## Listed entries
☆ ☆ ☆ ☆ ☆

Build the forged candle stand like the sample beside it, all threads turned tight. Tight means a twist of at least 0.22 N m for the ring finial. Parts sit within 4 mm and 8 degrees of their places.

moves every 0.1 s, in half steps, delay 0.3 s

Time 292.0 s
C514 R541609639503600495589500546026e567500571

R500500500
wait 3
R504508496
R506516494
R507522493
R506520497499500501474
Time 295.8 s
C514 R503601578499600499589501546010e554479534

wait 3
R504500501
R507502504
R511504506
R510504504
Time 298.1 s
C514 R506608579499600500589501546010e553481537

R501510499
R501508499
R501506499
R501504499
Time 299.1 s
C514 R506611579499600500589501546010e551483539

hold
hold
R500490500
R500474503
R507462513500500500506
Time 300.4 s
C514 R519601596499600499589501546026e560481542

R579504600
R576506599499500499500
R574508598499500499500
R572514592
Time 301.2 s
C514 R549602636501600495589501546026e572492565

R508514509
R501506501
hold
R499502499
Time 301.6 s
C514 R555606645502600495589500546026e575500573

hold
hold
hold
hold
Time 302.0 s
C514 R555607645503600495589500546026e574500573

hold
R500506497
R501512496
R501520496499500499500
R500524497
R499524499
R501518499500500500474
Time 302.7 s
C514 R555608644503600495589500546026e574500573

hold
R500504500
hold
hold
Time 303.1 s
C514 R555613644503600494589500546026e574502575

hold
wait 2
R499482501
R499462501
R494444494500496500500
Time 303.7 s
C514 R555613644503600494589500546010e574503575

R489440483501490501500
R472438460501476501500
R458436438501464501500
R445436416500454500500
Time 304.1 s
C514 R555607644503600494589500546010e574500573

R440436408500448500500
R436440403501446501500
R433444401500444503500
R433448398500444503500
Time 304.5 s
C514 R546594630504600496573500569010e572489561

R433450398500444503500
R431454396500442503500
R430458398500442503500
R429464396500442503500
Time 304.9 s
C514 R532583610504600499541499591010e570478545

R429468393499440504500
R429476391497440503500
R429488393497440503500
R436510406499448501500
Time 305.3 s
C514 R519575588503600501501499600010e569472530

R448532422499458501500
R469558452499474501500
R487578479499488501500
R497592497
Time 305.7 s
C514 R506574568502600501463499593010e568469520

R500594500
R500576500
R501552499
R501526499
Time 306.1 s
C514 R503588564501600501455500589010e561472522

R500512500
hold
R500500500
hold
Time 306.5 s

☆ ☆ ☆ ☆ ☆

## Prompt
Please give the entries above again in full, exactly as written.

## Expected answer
Build the forged candle stand like the sample beside it, all threads turned tight. Tight means a twist of at least 0.22 N m for the ring finial. Parts sit within 4 mm and 8 degrees of their places.

moves every 0.1 s, in half steps, delay 0.3 s

Time 292.0 s
C514 R541609639503600495589500546026e567500571

R500500500
wait 3
R504508496
R506516494
R507522493
R506520497499500501474
Time 295.8 s
C514 R503601578499600499589501546010e554479534

wait 3
R504500501
R507502504
R511504506
R510504504
Time 298.1 s
C514 R506608579499600500589501546010e553481537

R501510499
R501508499
R501506499
R501504499
Time 299.1 s
C514 R506611579499600500589501546010e551483539

hold
hold
R500490500
R500474503
R507462513500500500506
Time 300.4 s
C514 R519601596499600499589501546026e560481542

R579504600
R576506599499500499500
R574508598499500499500
R572514592
Time 301.2 s
C514 R549602636501600495589501546026e572492565

R508514509
R501506501
hold
R499502499
Time 301.6 s
C514 R555606645502600495589500546026e575500573

hold
hold
hold
hold
Time 302.0 s
C514 R555607645503600495589500546026e574500573

hold
R500506497
R501512496
R501520496499500499500
R500524497
R499524499
R501518499500500500474
Time 302.7 s
C514 R555608644503600495589500546026e574500573

hold
R500504500
hold
hold
Time 303.1 s
C514 R555613644503600494589500546026e574502575

hold
wait 2
R499482501
R499462501
R494444494500496500500
Time 303.7 s
C514 R555613644503600494589500546010e574503575

R489440483501490501500
R472438460501476501500
R458436438501464501500
R445436416500454500500
Time 304.1 s
C514 R555607644503600494589500546010e574500573

R440436408500448500500
R436440403501446501500
R433444401500444503500
R433448398500444503500
Time 304.5 s
C514 R546594630504600496573500569010e572489561

R433450398500444503500
R431454396500442503500
R430458398500442503500
R429464396500442503500
Time 304.9 s
C514 R532583610504600499541499591010e570478545

R429468393499440504500
R429476391497440503500
R429488393497440503500
R436510406499448501500
Time 305.3 s
C514 R519575588503600501501499600010e569472530

R448532422499458501500
R469558452499474501500
R487578479499488501500
R497592497
Time 305.7 s
C514 R506574568502600501463499593010e568469520

R500594500
R500576500
R501552499
R501526499
Time 306.1 s
C514 R503588564501600501455500589010e561472522

R500512500
hold
R500500500
hold
Time 306.5 s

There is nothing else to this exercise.